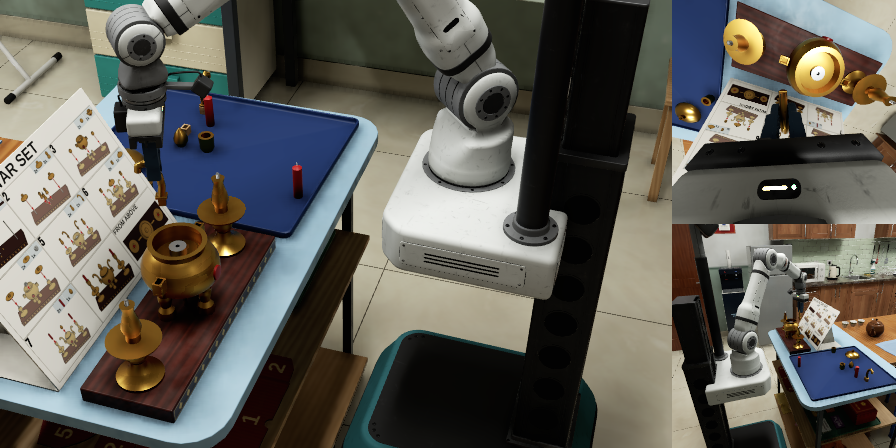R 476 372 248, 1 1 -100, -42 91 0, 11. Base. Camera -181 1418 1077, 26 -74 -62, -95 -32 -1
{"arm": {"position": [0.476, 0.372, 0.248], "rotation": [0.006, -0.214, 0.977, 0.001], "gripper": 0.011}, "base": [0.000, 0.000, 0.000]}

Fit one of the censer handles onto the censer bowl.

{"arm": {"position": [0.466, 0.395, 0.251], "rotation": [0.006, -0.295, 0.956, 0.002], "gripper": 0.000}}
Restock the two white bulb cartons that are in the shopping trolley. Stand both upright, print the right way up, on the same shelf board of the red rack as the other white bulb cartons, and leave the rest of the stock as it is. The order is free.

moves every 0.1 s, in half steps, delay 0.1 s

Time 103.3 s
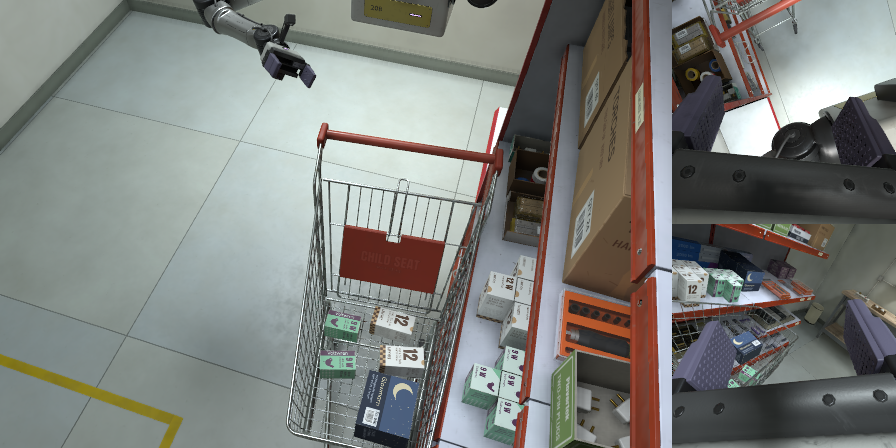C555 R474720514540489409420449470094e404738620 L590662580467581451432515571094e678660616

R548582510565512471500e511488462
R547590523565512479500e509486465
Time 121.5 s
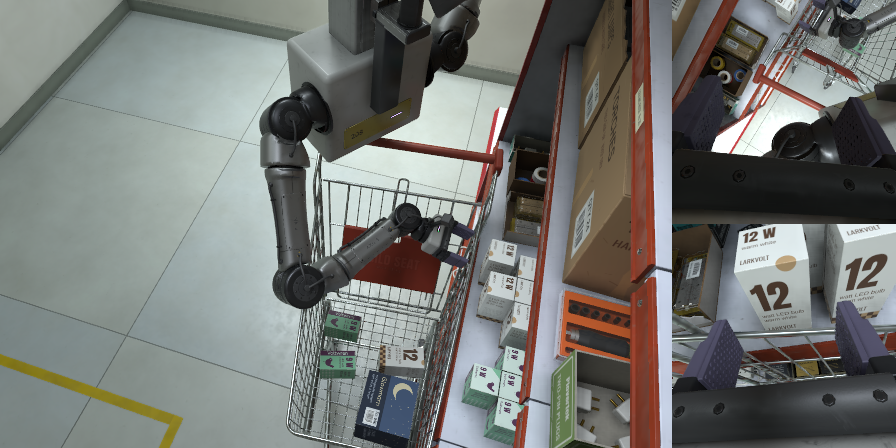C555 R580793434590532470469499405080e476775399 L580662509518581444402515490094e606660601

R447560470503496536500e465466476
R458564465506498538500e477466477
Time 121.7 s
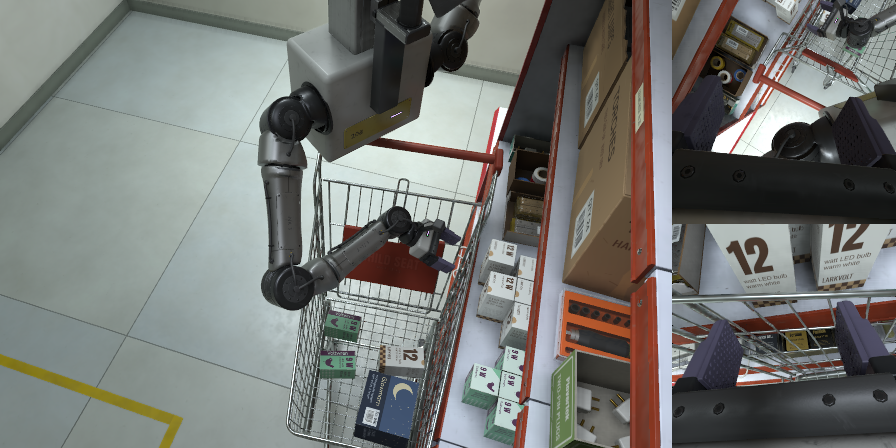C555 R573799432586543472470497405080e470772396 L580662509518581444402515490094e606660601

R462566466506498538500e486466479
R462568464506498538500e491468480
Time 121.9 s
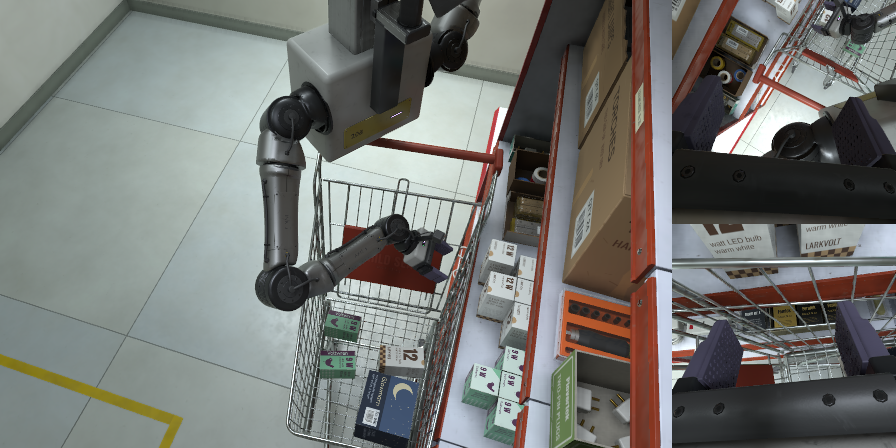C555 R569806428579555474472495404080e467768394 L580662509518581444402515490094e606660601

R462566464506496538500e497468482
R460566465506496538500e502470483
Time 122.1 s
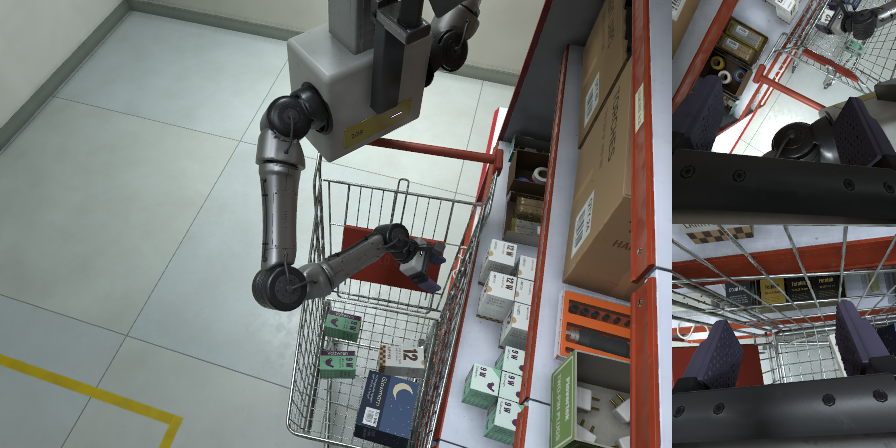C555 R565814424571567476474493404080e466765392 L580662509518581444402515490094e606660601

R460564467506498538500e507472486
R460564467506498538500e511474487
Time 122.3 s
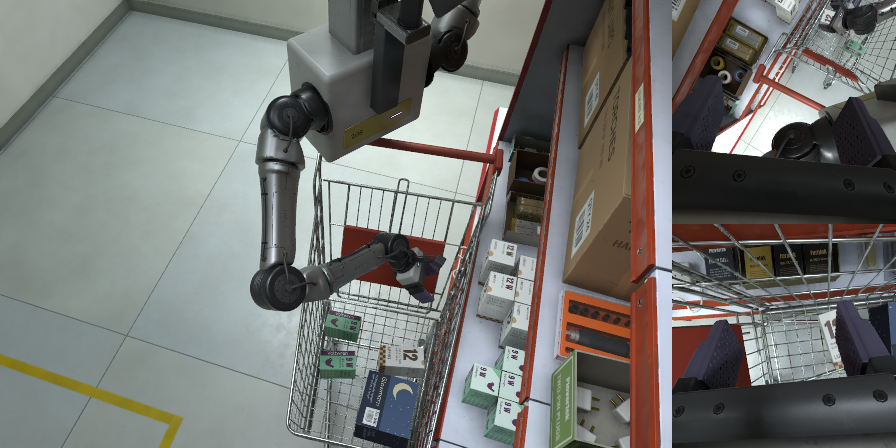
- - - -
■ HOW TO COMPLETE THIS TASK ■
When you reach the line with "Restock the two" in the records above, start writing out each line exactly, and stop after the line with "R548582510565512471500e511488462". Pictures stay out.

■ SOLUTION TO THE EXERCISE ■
Restock the two white bulb cartons that are in the shopping trolley. Stand both upright, print the right way up, on the same shelf board of the red rack as the other white bulb cartons, and leave the rest of the stock as it is. The order is free.

moves every 0.1 s, in half steps, delay 0.1 s

Time 103.3 s
C555 R474720514540489409420449470094e404738620 L590662580467581451432515571094e678660616

R548582510565512471500e511488462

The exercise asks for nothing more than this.